原発運転再開 安全上の課題は6月16日 15時49分
大飯原発の運転再開を巡って、政府は、ことし4月に示した新たな安全基準に基づいて「安全性を確認できた」と判断しました。
大飯原発では、大津波に備える対策が取られましたが、福島第一原発の事故を踏まえた長期間かかる原発の安全対策は先送りされているほか、住民の避難計画といった重要な防災対策はまだ道半ばです。
政府の「安全の確認」とは
政府は4月の関係閣僚会議で決定した新たな3つの安全基準で、大飯原発の安全性を確認しました。
新たな安全基準に盛り込まれたのは、地震や津波によってすべての電源が失われても、その後の事故の拡大を防ぐ対策が取られていること、その対策を「ストレステスト」の1次評価で国が確認していること、そして実施までに長期間かかる対策について、電力会社が今後の実施計画を示すこと、となっています。
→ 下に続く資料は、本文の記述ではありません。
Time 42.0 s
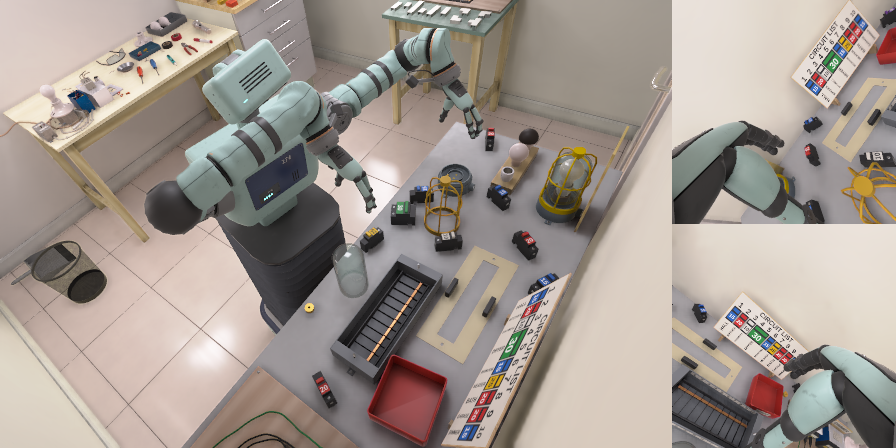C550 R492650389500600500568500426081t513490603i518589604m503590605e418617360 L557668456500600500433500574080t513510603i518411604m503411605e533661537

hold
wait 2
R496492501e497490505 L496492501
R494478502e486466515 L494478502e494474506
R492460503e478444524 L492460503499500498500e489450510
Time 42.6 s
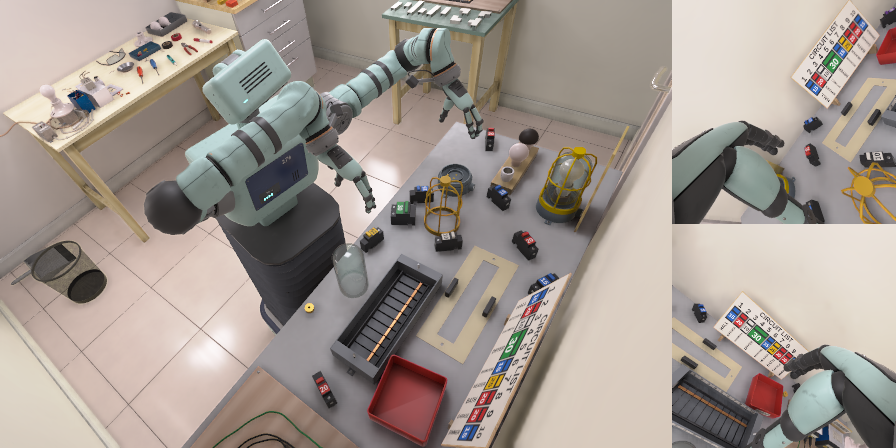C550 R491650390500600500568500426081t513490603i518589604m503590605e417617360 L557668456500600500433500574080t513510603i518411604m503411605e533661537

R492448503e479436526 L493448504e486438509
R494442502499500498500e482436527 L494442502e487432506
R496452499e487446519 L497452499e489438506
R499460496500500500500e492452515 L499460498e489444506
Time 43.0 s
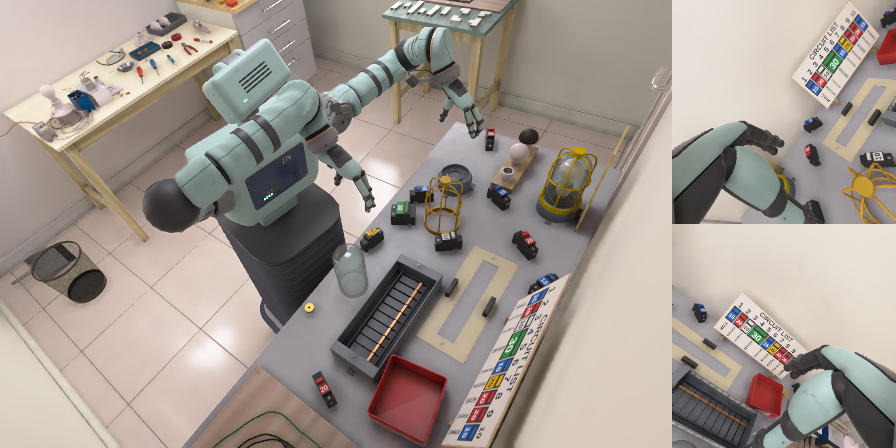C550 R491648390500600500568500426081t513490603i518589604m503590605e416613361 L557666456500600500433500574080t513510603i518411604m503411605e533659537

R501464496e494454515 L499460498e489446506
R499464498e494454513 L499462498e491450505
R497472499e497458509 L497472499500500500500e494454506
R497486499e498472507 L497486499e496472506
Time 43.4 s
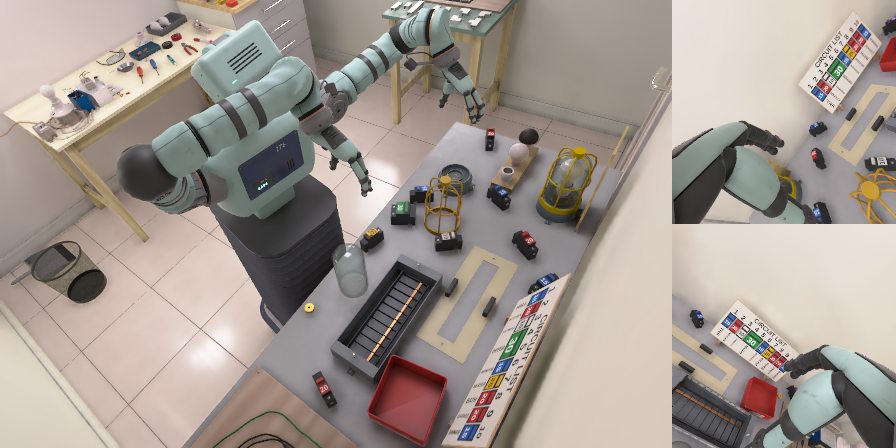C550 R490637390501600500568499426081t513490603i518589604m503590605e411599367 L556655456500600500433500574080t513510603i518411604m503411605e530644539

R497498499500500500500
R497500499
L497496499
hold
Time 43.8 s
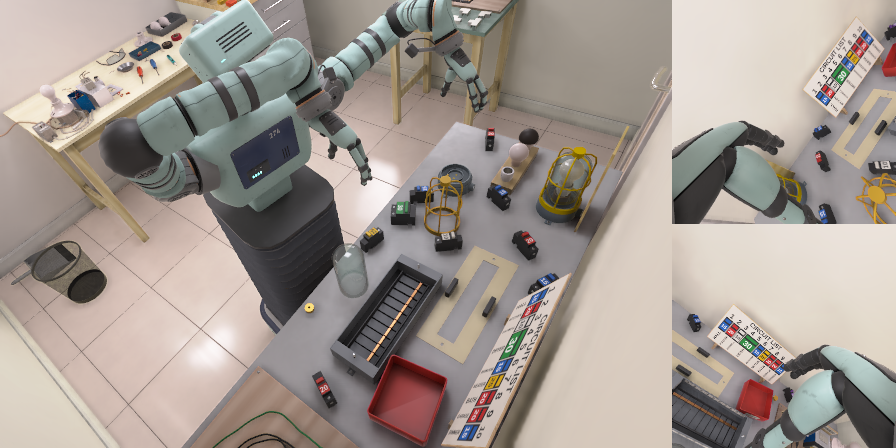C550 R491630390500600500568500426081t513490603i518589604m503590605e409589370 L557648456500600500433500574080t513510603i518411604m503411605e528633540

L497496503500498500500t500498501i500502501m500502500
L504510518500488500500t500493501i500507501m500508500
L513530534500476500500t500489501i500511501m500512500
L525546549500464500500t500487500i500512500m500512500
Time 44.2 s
新たな安全基準を大飯原発でみますと、基準の1つ目は、事故直後の去年3月から全国の原発で実施された「緊急安全対策」などによって達成されたと評価されました。また基準の2つ目は、関西電力が実施した「ストレステスト」の結果について、国の原子力安全・保安院と原子力安全委員会が、ことし3月までに確認を終えています。基準の3つ目は、関西電力が政府に、実施までに長期間かかる対策について実施計画を提出し了承されました。
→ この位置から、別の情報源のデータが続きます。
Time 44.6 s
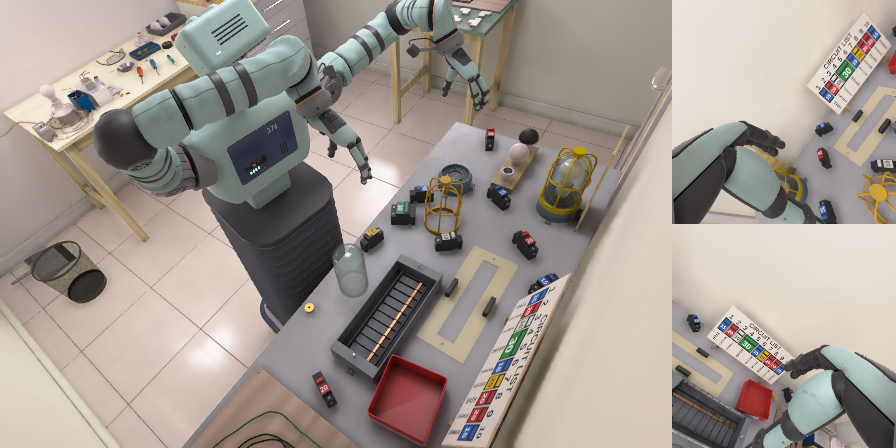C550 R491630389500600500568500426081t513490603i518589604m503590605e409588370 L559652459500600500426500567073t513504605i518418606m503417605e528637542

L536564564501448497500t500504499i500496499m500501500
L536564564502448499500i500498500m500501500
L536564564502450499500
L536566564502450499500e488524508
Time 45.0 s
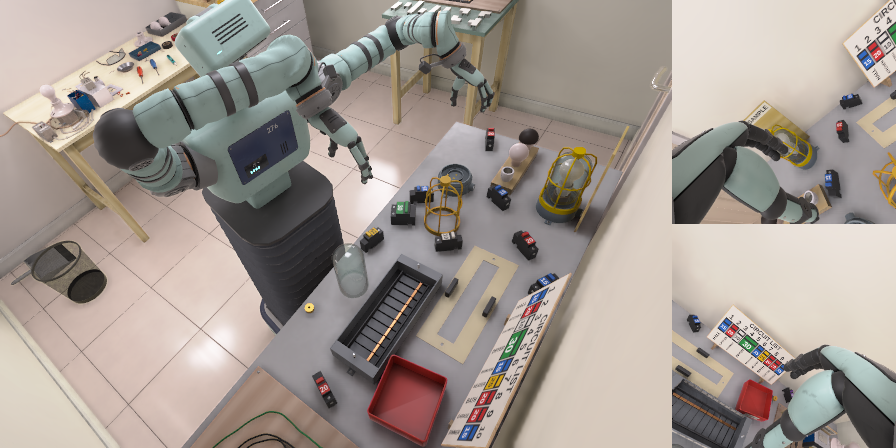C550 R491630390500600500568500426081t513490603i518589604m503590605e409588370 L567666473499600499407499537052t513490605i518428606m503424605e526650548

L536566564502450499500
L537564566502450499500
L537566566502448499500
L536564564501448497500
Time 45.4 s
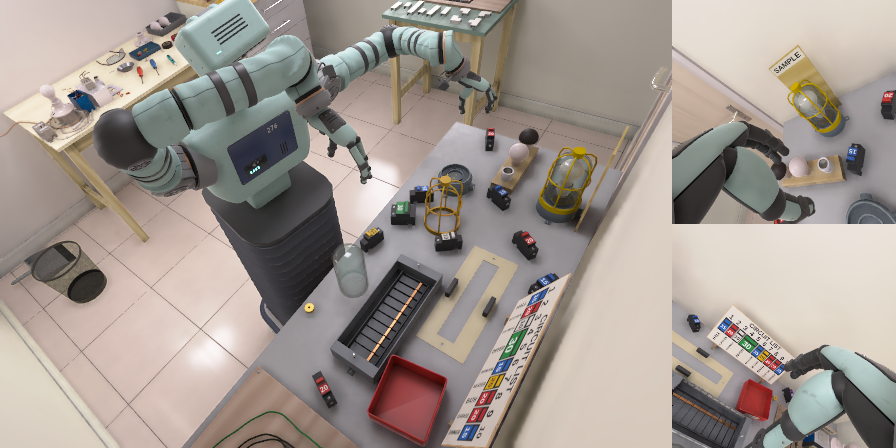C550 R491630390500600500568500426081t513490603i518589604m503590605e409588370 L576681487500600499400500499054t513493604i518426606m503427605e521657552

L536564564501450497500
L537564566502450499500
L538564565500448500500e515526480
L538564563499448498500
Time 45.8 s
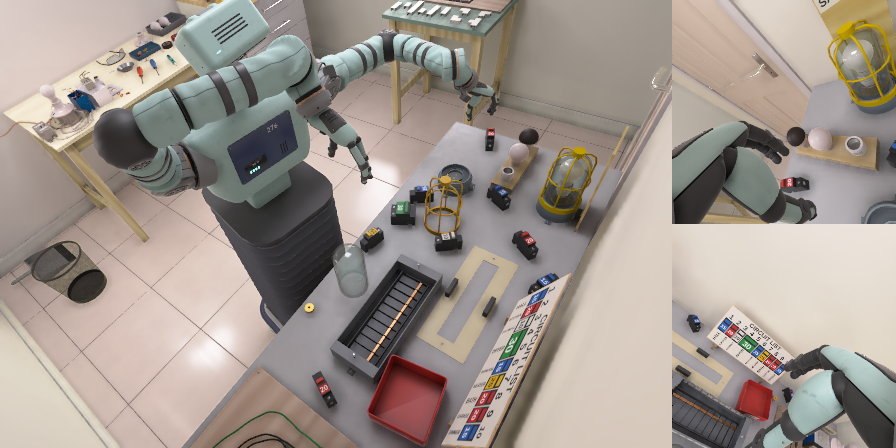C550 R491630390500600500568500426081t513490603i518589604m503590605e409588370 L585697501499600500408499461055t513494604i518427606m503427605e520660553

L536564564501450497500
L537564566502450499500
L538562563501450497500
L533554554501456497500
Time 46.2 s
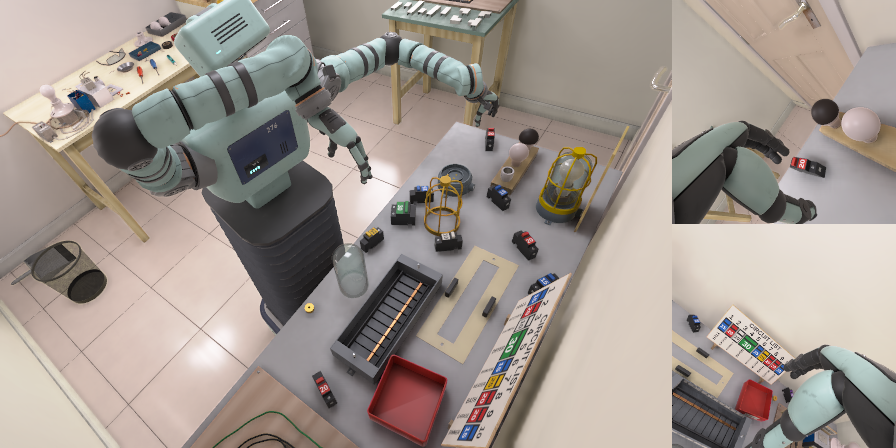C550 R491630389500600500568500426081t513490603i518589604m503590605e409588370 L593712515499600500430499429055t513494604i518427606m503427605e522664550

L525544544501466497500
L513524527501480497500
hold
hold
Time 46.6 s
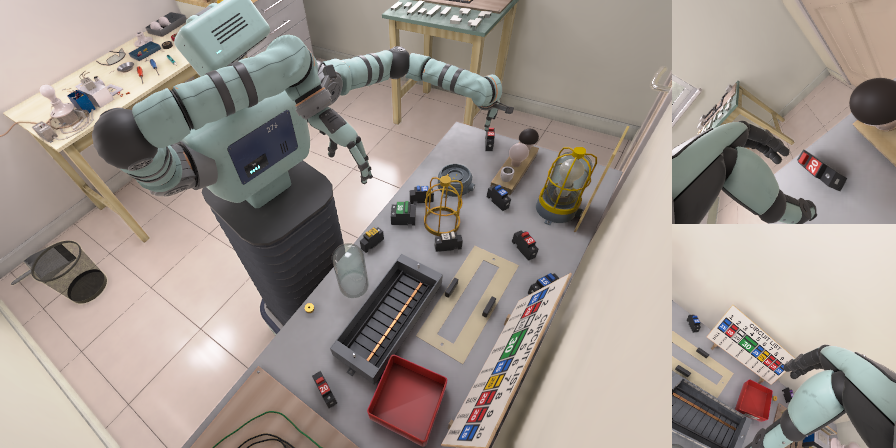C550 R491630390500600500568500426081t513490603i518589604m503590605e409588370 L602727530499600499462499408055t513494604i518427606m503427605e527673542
これによって大飯原発では、メルトダウンのような深刻な事故が起きたあとを想定した、長期間かかる安全対策については先送りを認めることになりました。
例えば、福島第一原発の事故で対策の拠点となった、「免震重要棟」のような施設は、平成27年度までに設置されるほか、放射性物質が放出する深刻な事故に備えて、フィルターのついたベントの設備も27年度までに設置する予定になっています。
さらに津波から守る防波堤をかさ上げする工事は、来年度中になるとしています。
「2次評価」は実施されず
福島第一原発の事故を踏まえた安全対策は、ほかにも課題が残されています。
メルトダウンが起きたあとの原発の安全対策を評価する「ストレステスト」の「2次評価」については、電力会社が去年12月の期限を過ぎても結果を提出していません。
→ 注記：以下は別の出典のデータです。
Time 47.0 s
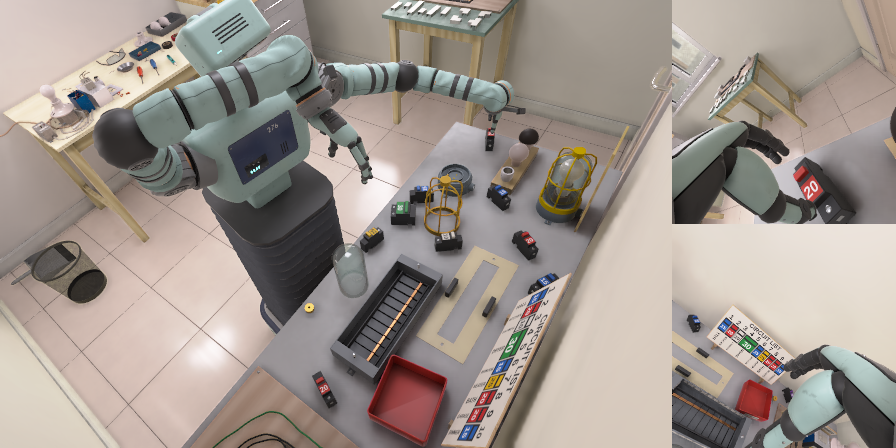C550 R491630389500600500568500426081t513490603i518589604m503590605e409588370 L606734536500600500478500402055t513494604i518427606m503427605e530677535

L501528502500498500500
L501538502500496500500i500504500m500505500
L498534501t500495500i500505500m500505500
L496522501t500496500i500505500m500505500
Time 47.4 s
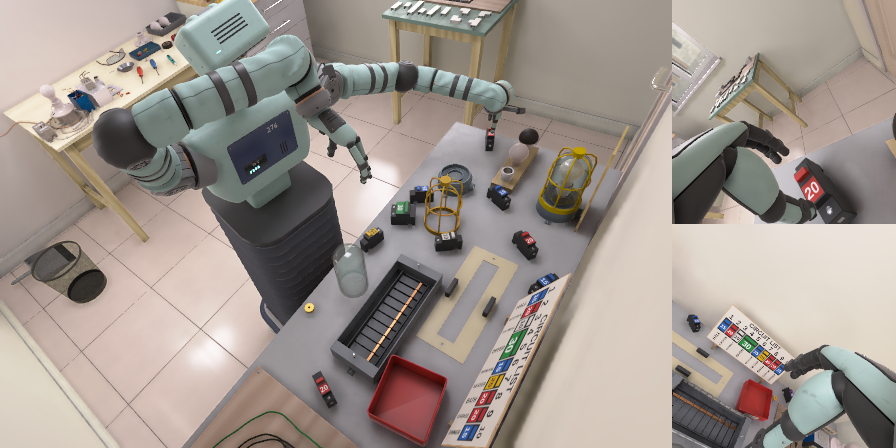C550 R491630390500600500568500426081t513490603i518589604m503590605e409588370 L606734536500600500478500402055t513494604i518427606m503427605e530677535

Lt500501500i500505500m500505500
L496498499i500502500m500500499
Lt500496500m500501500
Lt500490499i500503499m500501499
電力各社は、「作業量が多いため遅れている」などと説明していますが、国も、事実上、提出の遅れを黙認している状態です。
これに対して、国の原子力安全委員会は「1次評価だけでは原発の安全評価としては不十分だ」と批判し、早期に2次評価を実施するよう繰り返し求めていますが、大飯原発について実施の見通しは立っていません。
防災対策は道半ば
また原発の外でも、被害が広範囲に及ぶ深刻な事故を想定した住民の避難計画といった重要な防災対策はまだ道半ばです。
福島第一原発の事故を受けて、国は、原子力事故への防災対策を重点的に整備する範囲を、これまでの原発の半径およそ10キロから30キロに拡大する方針を示しています。
このため、防災対策が求められる市町村は、これまでの3倍の130余りに増えて、原子力事故への備えがなかった自治体でも地域防災計画を新たに作らなければなりません。
しかし、地域防災計画のもとになる国の原発事故の防災指針は、いまだに具体的な内容が決まっていません。
国は新たに、住民を避難させる際の判断基準や、避難を支援する国と自治体との役割分担、そして、オフサイトセンターの態勢や設置場所などを示す予定です。
このため自治体からは、国が自治体との調整を進め、早急に具体的な仕組みを作るべきだとして不満の声が上がっています。